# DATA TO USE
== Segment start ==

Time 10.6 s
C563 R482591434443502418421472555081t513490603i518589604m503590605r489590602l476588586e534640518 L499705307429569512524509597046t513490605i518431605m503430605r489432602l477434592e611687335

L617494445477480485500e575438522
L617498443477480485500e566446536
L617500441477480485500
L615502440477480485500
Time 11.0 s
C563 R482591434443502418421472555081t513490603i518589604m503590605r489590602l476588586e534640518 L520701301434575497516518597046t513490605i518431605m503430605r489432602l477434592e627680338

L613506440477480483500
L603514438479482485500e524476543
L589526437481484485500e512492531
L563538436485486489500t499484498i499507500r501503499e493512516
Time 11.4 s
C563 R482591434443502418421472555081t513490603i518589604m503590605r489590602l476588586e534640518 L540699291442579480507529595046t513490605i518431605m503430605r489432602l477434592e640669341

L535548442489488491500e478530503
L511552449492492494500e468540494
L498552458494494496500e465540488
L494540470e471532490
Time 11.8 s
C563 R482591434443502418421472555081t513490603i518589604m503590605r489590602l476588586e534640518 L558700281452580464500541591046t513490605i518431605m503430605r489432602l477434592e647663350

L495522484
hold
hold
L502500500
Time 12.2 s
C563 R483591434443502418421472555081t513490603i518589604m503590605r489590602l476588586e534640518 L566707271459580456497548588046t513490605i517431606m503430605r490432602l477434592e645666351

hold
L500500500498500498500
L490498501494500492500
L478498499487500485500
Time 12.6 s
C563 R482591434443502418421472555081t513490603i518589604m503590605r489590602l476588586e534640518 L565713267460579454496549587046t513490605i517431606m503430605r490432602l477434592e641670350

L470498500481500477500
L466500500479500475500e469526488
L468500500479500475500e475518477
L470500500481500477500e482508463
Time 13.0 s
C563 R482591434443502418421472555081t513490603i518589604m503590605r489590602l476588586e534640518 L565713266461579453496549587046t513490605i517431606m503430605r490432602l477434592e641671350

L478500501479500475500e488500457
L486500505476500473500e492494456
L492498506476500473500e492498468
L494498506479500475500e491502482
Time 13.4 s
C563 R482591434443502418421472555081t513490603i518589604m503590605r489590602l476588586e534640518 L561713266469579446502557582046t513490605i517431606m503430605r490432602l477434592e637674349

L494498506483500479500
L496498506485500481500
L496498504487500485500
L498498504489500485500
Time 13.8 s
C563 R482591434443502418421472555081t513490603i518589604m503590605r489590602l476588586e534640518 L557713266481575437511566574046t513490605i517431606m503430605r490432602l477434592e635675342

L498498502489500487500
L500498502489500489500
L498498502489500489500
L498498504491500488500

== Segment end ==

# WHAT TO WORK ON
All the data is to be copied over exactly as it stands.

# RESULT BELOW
Time 10.6 s
C563 R482591434443502418421472555081t513490603i518589604m503590605r489590602l476588586e534640518 L499705307429569512524509597046t513490605i518431605m503430605r489432602l477434592e611687335

L617494445477480485500e575438522
L617498443477480485500e566446536
L617500441477480485500
L615502440477480485500
Time 11.0 s
C563 R482591434443502418421472555081t513490603i518589604m503590605r489590602l476588586e534640518 L520701301434575497516518597046t513490605i518431605m503430605r489432602l477434592e627680338

L613506440477480483500
L603514438479482485500e524476543
L589526437481484485500e512492531
L563538436485486489500t499484498i499507500r501503499e493512516
Time 11.4 s
C563 R482591434443502418421472555081t513490603i518589604m503590605r489590602l476588586e534640518 L540699291442579480507529595046t513490605i518431605m503430605r489432602l477434592e640669341

L535548442489488491500e478530503
L511552449492492494500e468540494
L498552458494494496500e465540488
L494540470e471532490
Time 11.8 s
C563 R482591434443502418421472555081t513490603i518589604m503590605r489590602l476588586e534640518 L558700281452580464500541591046t513490605i518431605m503430605r489432602l477434592e647663350

L495522484
hold
hold
L502500500
Time 12.2 s
C563 R483591434443502418421472555081t513490603i518589604m503590605r489590602l476588586e534640518 L566707271459580456497548588046t513490605i517431606m503430605r490432602l477434592e645666351

hold
L500500500498500498500
L490498501494500492500
L478498499487500485500
Time 12.6 s
C563 R482591434443502418421472555081t513490603i518589604m503590605r489590602l476588586e534640518 L565713267460579454496549587046t513490605i517431606m503430605r490432602l477434592e641670350

L470498500481500477500
L466500500479500475500e469526488
L468500500479500475500e475518477
L470500500481500477500e482508463
Time 13.0 s
C563 R482591434443502418421472555081t513490603i518589604m503590605r489590602l476588586e534640518 L565713266461579453496549587046t513490605i517431606m503430605r490432602l477434592e641671350

L478500501479500475500e488500457
L486500505476500473500e492494456
L492498506476500473500e492498468
L494498506479500475500e491502482
Time 13.4 s
C563 R482591434443502418421472555081t513490603i518589604m503590605r489590602l476588586e534640518 L561713266469579446502557582046t513490605i517431606m503430605r490432602l477434592e637674349

L494498506483500479500
L496498506485500481500
L496498504487500485500
L498498504489500485500
Time 13.8 s
C563 R482591434443502418421472555081t513490603i518589604m503590605r489590602l476588586e534640518 L557713266481575437511566574046t513490605i517431606m503430605r490432602l477434592e635675342

L498498502489500487500
L500498502489500489500
L498498502489500489500
L498498504491500488500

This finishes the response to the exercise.